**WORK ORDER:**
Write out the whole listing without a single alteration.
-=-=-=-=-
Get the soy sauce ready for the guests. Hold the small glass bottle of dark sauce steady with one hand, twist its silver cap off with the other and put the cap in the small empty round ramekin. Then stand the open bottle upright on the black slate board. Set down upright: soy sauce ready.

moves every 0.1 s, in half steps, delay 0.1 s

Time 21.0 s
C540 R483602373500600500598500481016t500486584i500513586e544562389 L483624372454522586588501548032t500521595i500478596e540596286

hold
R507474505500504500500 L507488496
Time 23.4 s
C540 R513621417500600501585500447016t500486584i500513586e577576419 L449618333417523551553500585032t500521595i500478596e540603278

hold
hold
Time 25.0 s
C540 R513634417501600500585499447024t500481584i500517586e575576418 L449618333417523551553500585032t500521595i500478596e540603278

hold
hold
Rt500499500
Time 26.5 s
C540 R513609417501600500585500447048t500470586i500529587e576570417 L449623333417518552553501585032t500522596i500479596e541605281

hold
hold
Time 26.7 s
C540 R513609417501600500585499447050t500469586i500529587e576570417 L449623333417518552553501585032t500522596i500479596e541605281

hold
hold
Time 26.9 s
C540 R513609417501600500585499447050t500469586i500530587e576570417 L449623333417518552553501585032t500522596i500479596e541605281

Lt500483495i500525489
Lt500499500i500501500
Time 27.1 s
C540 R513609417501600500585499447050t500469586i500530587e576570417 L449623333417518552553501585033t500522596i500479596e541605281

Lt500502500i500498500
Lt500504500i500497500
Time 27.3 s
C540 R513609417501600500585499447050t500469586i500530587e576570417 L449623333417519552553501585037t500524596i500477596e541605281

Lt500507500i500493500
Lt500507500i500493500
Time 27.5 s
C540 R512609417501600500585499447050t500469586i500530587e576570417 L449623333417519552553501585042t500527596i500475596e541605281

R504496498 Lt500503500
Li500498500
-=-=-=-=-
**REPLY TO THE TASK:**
Get the soy sauce ready for the guests. Hold the small glass bottle of dark sauce steady with one hand, twist its silver cap off with the other and put the cap in the small empty round ramekin. Then stand the open bottle upright on the black slate board. Set down upright: soy sauce ready.

moves every 0.1 s, in half steps, delay 0.1 s

Time 21.0 s
C540 R483602373500600500598500481016t500486584i500513586e544562389 L483624372454522586588501548032t500521595i500478596e540596286

hold
R507474505500504500500 L507488496
Time 23.4 s
C540 R513621417500600501585500447016t500486584i500513586e577576419 L449618333417523551553500585032t500521595i500478596e540603278

hold
hold
Time 25.0 s
C540 R513634417501600500585499447024t500481584i500517586e575576418 L449618333417523551553500585032t500521595i500478596e540603278

hold
hold
Rt500499500
Time 26.5 s
C540 R513609417501600500585500447048t500470586i500529587e576570417 L449623333417518552553501585032t500522596i500479596e541605281

hold
hold
Time 26.7 s
C540 R513609417501600500585499447050t500469586i500529587e576570417 L449623333417518552553501585032t500522596i500479596e541605281

hold
hold
Time 26.9 s
C540 R513609417501600500585499447050t500469586i500530587e576570417 L449623333417518552553501585032t500522596i500479596e541605281

Lt500483495i500525489
Lt500499500i500501500
Time 27.1 s
C540 R513609417501600500585499447050t500469586i500530587e576570417 L449623333417518552553501585033t500522596i500479596e541605281

Lt500502500i500498500
Lt500504500i500497500
Time 27.3 s
C540 R513609417501600500585499447050t500469586i500530587e576570417 L449623333417519552553501585037t500524596i500477596e541605281

Lt500507500i500493500
Lt500507500i500493500
Time 27.5 s
C540 R512609417501600500585499447050t500469586i500530587e576570417 L449623333417519552553501585042t500527596i500475596e541605281

R504496498 Lt500503500
Li500498500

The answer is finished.